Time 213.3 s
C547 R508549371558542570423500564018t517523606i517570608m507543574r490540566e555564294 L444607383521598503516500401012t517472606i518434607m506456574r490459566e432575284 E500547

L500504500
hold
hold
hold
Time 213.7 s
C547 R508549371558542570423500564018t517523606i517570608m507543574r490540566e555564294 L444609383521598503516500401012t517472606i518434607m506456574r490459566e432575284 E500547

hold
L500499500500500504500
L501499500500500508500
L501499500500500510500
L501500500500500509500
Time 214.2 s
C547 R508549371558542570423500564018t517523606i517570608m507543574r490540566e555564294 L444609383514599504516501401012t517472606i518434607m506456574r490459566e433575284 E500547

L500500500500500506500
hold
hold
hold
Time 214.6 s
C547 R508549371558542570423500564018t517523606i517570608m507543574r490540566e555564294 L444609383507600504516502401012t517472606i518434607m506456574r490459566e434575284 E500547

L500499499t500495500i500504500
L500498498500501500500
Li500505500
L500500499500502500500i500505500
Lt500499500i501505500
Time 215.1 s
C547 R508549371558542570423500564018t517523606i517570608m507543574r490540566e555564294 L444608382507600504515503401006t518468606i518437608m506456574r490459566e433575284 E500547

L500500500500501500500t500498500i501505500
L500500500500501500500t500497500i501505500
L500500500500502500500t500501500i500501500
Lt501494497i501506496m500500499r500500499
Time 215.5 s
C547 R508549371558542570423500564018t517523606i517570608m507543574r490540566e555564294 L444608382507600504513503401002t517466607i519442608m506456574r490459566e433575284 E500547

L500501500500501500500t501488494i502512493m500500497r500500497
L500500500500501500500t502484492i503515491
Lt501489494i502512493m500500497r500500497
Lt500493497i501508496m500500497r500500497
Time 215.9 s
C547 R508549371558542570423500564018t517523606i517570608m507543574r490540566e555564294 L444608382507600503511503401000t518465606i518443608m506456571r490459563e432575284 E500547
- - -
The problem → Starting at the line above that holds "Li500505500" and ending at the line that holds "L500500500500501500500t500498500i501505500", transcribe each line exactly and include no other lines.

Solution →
Li500505500
L500500499500502500500i500505500
Lt500499500i501505500
Time 215.1 s
C547 R508549371558542570423500564018t517523606i517570608m507543574r490540566e555564294 L444608382507600504515503401006t518468606i518437608m506456574r490459566e433575284 E500547

L500500500500501500500t500498500i501505500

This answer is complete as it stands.